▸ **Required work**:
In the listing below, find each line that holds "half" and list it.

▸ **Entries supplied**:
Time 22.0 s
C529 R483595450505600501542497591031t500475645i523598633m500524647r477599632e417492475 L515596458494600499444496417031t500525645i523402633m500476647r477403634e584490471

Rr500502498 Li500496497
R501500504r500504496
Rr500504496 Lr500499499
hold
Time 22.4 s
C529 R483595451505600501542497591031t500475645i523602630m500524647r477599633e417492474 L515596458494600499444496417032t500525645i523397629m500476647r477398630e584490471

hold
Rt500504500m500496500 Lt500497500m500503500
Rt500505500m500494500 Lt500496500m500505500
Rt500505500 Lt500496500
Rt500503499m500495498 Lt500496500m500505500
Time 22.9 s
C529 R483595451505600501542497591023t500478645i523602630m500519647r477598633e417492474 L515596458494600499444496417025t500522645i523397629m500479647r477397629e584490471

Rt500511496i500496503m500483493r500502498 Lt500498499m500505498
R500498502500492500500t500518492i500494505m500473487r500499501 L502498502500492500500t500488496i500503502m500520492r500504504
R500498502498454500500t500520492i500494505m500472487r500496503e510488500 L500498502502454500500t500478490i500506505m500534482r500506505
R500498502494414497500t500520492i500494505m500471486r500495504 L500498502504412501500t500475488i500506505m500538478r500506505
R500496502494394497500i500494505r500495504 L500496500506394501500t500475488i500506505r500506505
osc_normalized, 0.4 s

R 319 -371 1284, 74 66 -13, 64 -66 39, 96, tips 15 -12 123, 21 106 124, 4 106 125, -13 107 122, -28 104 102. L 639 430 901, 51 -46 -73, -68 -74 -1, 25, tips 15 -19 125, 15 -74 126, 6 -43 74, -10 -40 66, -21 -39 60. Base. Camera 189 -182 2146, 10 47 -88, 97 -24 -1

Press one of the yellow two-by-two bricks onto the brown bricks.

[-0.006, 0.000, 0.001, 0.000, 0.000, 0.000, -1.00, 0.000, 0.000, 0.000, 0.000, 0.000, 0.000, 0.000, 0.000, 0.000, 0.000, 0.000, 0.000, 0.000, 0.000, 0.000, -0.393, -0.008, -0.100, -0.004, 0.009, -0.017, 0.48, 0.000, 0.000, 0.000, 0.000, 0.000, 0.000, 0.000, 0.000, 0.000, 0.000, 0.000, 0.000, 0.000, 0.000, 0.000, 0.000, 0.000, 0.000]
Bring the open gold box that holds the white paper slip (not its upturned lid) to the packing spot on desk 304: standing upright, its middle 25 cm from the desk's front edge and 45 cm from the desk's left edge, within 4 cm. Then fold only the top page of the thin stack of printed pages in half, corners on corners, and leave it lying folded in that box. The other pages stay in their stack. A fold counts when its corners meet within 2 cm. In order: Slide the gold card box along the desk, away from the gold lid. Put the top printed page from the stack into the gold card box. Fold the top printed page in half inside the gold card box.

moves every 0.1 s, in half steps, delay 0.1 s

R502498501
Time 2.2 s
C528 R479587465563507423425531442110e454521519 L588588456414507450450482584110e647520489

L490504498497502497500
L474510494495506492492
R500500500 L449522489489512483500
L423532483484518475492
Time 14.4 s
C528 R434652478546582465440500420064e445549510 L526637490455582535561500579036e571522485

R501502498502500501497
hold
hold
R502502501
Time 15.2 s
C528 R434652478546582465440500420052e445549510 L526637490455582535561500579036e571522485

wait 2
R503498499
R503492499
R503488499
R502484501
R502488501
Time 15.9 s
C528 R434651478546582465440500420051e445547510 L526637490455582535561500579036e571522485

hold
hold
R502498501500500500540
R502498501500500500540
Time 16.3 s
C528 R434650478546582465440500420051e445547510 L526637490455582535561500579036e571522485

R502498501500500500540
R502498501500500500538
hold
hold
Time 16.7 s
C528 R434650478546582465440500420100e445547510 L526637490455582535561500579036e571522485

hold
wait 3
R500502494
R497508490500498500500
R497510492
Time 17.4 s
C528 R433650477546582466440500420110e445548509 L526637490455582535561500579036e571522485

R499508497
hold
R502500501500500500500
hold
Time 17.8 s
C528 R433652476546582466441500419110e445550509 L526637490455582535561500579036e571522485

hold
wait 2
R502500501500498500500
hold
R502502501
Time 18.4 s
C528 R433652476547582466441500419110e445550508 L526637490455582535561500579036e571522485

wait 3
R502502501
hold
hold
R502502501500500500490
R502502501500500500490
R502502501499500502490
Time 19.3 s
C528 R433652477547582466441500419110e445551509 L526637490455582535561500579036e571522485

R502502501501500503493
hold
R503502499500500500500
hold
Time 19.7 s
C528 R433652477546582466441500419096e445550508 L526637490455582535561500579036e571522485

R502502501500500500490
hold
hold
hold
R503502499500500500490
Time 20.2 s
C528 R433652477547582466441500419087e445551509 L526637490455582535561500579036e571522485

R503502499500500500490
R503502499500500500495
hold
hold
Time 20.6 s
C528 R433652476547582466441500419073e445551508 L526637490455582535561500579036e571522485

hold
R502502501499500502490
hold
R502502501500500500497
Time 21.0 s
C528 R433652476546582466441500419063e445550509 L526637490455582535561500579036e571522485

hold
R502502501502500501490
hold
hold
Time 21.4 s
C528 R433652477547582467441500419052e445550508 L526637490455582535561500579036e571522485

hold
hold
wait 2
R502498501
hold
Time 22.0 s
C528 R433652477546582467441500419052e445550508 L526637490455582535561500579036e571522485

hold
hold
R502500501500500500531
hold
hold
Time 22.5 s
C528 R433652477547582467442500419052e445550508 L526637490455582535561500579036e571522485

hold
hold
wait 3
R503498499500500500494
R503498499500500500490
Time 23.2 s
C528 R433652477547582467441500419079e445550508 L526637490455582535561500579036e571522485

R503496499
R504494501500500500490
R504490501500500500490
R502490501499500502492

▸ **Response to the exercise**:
Bring the open gold box that holds the white paper slip (not its upturned lid) to the packing spot on desk 304: standing upright, its middle 25 cm from the desk's front edge and 45 cm from the desk's left edge, within 4 cm. Then fold only the top page of the thin stack of printed pages in half, corners on corners, and leave it lying folded in that box. The other pages stay in their stack. A fold counts when its corners meet within 2 cm. In order: Slide the gold card box along the desk, away from the gold lid. Put the top printed page from the stack into the gold card box. Fold the top printed page in half inside the gold card box.
moves every 0.1 s, in half steps, delay 0.1 s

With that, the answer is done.